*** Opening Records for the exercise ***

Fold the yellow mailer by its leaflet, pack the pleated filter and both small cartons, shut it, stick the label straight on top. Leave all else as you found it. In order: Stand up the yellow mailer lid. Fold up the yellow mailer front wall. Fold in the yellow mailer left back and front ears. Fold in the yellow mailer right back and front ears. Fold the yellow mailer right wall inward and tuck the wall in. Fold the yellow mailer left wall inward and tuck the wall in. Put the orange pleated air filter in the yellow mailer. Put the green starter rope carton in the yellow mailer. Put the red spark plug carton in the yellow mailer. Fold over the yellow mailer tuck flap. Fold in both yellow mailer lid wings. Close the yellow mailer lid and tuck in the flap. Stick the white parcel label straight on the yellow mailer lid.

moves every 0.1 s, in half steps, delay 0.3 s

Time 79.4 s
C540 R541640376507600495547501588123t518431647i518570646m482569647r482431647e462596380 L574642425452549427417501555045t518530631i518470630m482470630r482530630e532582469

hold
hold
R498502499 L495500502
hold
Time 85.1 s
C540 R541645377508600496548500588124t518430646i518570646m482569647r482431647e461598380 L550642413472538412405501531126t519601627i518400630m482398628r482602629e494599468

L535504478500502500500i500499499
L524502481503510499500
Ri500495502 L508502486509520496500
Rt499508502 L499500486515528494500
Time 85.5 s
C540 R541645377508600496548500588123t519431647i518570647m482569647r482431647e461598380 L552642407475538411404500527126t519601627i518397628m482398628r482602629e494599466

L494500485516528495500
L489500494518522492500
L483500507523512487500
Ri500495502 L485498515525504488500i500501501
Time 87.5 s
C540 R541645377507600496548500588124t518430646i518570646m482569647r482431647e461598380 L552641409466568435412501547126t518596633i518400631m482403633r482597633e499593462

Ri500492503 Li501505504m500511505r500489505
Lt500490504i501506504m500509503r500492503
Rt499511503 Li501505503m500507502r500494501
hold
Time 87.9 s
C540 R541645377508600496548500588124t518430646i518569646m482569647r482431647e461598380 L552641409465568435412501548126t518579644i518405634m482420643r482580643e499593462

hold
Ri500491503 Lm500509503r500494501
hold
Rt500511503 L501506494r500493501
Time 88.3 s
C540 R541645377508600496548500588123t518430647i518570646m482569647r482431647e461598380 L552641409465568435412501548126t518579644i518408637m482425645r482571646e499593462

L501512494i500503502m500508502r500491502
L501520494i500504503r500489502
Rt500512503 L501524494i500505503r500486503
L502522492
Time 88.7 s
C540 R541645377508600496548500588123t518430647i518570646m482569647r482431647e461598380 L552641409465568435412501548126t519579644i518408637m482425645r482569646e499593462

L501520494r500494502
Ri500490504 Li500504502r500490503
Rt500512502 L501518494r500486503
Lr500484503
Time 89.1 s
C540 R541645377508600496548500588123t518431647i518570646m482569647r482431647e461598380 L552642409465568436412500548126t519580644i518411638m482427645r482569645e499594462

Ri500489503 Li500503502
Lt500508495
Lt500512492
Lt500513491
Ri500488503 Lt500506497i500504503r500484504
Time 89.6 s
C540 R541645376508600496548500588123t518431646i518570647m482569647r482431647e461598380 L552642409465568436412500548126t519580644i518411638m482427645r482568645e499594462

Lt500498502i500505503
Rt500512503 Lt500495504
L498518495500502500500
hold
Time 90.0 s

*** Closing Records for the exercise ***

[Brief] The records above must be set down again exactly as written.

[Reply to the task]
Fold the yellow mailer by its leaflet, pack the pleated filter and both small cartons, shut it, stick the label straight on top. Leave all else as you found it. In order: Stand up the yellow mailer lid. Fold up the yellow mailer front wall. Fold in the yellow mailer left back and front ears. Fold in the yellow mailer right back and front ears. Fold the yellow mailer right wall inward and tuck the wall in. Fold the yellow mailer left wall inward and tuck the wall in. Put the orange pleated air filter in the yellow mailer. Put the green starter rope carton in the yellow mailer. Put the red spark plug carton in the yellow mailer. Fold over the yellow mailer tuck flap. Fold in both yellow mailer lid wings. Close the yellow mailer lid and tuck in the flap. Stick the white parcel label straight on the yellow mailer lid.

moves every 0.1 s, in half steps, delay 0.3 s

Time 79.4 s
C540 R541640376507600495547501588123t518431647i518570646m482569647r482431647e462596380 L574642425452549427417501555045t518530631i518470630m482470630r482530630e532582469

hold
hold
R498502499 L495500502
hold
Time 85.1 s
C540 R541645377508600496548500588124t518430646i518570646m482569647r482431647e461598380 L550642413472538412405501531126t519601627i518400630m482398628r482602629e494599468

L535504478500502500500i500499499
L524502481503510499500
Ri500495502 L508502486509520496500
Rt499508502 L499500486515528494500
Time 85.5 s
C540 R541645377508600496548500588123t519431647i518570647m482569647r482431647e461598380 L552642407475538411404500527126t519601627i518397628m482398628r482602629e494599466

L494500485516528495500
L489500494518522492500
L483500507523512487500
Ri500495502 L485498515525504488500i500501501
Time 87.5 s
C540 R541645377507600496548500588124t518430646i518570646m482569647r482431647e461598380 L552641409466568435412501547126t518596633i518400631m482403633r482597633e499593462

Ri500492503 Li501505504m500511505r500489505
Lt500490504i501506504m500509503r500492503
Rt499511503 Li501505503m500507502r500494501
hold
Time 87.9 s
C540 R541645377508600496548500588124t518430646i518569646m482569647r482431647e461598380 L552641409465568435412501548126t518579644i518405634m482420643r482580643e499593462

hold
Ri500491503 Lm500509503r500494501
hold
Rt500511503 L501506494r500493501
Time 88.3 s
C540 R541645377508600496548500588123t518430647i518570646m482569647r482431647e461598380 L552641409465568435412501548126t518579644i518408637m482425645r482571646e499593462

L501512494i500503502m500508502r500491502
L501520494i500504503r500489502
Rt500512503 L501524494i500505503r500486503
L502522492
Time 88.7 s
C540 R541645377508600496548500588123t518430647i518570646m482569647r482431647e461598380 L552641409465568435412501548126t519579644i518408637m482425645r482569646e499593462

L501520494r500494502
Ri500490504 Li500504502r500490503
Rt500512502 L501518494r500486503
Lr500484503
Time 89.1 s
C540 R541645377508600496548500588123t518431647i518570646m482569647r482431647e461598380 L552642409465568436412500548126t519580644i518411638m482427645r482569645e499594462

Ri500489503 Li500503502
Lt500508495
Lt500512492
Lt500513491
Ri500488503 Lt500506497i500504503r500484504
Time 89.6 s
C540 R541645376508600496548500588123t518431646i518570647m482569647r482431647e461598380 L552642409465568436412500548126t519580644i518411638m482427645r482568645e499594462

Lt500498502i500505503
Rt500512503 Lt500495504
L498518495500502500500
hold
Time 90.0 s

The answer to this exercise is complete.